Jacob-Dolan focuses on the piece of the process that splits water into hydrogen and oxygen. That hydrogen then merges with carbon dioxide to create methanol.
When one of the students asked through the chat whether methanol is as powerful as gasoline, Jacob-Dolan said that it’s already used in sports cars. The main downside is that it is extremely flammable, so companies would likely start by incorporating it into gasoline.
Fruit Scans and Elephants
Between the presentations, the children split into breakout rooms to talk with volunteers about Selvaganesan’s research.
Crouse ran one of the virtual rooms and asked his handful of students what interested them in the presentation.
All the kids agreed that the coolest part of her presentation were the MRI scans of fruits that Selvaganesan showed, to explain that MRIs build images based on water in the human body.

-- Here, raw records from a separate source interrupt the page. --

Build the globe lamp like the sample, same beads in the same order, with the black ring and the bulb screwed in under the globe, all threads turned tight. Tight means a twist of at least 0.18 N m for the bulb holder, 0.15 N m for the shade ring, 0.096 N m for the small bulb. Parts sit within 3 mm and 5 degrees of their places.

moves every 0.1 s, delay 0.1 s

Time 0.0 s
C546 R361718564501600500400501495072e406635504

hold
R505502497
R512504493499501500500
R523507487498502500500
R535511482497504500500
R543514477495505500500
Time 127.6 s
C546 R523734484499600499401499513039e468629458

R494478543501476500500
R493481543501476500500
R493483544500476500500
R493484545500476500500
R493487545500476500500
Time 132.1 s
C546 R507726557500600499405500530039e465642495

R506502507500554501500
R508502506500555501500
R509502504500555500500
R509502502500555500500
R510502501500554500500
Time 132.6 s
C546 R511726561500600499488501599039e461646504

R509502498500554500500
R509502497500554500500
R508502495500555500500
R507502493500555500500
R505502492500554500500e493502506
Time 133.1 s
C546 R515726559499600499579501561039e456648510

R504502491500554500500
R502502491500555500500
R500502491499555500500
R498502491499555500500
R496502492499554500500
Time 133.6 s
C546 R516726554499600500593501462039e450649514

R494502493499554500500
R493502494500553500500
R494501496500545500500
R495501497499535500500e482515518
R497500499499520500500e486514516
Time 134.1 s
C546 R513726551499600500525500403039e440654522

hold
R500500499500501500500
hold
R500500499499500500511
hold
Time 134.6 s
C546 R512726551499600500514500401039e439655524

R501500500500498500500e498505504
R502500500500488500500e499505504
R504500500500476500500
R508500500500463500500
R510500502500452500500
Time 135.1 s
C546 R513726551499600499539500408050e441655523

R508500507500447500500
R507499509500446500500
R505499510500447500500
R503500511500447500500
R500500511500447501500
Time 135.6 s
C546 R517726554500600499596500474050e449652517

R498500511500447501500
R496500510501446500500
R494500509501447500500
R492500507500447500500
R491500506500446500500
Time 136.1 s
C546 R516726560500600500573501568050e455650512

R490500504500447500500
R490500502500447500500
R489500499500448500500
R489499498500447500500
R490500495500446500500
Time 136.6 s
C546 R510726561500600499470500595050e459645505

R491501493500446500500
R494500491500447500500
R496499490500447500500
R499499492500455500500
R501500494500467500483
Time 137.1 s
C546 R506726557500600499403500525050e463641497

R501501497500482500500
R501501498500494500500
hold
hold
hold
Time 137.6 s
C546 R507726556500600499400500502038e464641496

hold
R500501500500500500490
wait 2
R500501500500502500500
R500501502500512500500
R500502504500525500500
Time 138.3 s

Ngoziabata — “Abata” — Obiora, 10, thought the pineapple MRI was the coolest image.
Abata is a rising sixth grader at Amistad Academy. Her mother, Nkechi Obiora, signed her up for the Exploring Science series in lieu of her usual summer gymnastics camp. Obiora said that she did not feel comfortable signing her daughter up for any in-person group activities during the Covid-19 pandemic.
It works out well for Abata, whose favorite subject in school is science. She said that she wants to be a doctor and needs to study science for that dream.
“I had a heart surgery when I was a baby. People saved my life so I want to save others’ lives just the way they did for me,” she said in an interview.
Abata’s favorite talk so far was on a drug for cancer. She liked Selvaganesan’s too.
“It was actually exciting. I don’t know if I’ve been in an MRI but it sounded really cool,” she said.
She was fascinated when Crouse answered a question from the large group chat and said that researchers sometimes do put animals in MRIs. Crouse said that researchers use them to understand how animal brains work compared to humans or vets use MRIs to diagnose pets.
Abata wanted to know: have they ever put an elephant in one?
Crouse said that maybe Selvaganesan’s open-plan MRI would allow that to happen.
As a New Havener, Abata is part of the series’ target audience. For a few weeks, the organizers were getting few registrants from within the city and more from suburbs and elsewhere.
Crouse said that the organizers tried advertising with neighborhood groups, alders, email lists, targeted Facebook ads and more. The best turnout they got from New Haveners was 25 percent of sign-ups.
Then the organizers reached out to Arte Inc to leave texts and voicemails with families.
“We somehow opened a floodgate,” Crouse said.
Suddenly Exploring Science had emails from 240 New Haven families and 75 percent of participants were New Haveners.
Arte Inc primarily serves the Latino community, so Crouse said that the grad students are thinking about hosting one week of Exploring Science entirely in Spanish.
Tuesday was the seventh week of the series. Next Tuesday’s talks are on decision-making in mice brains and the chemicals that make food taste and smell good.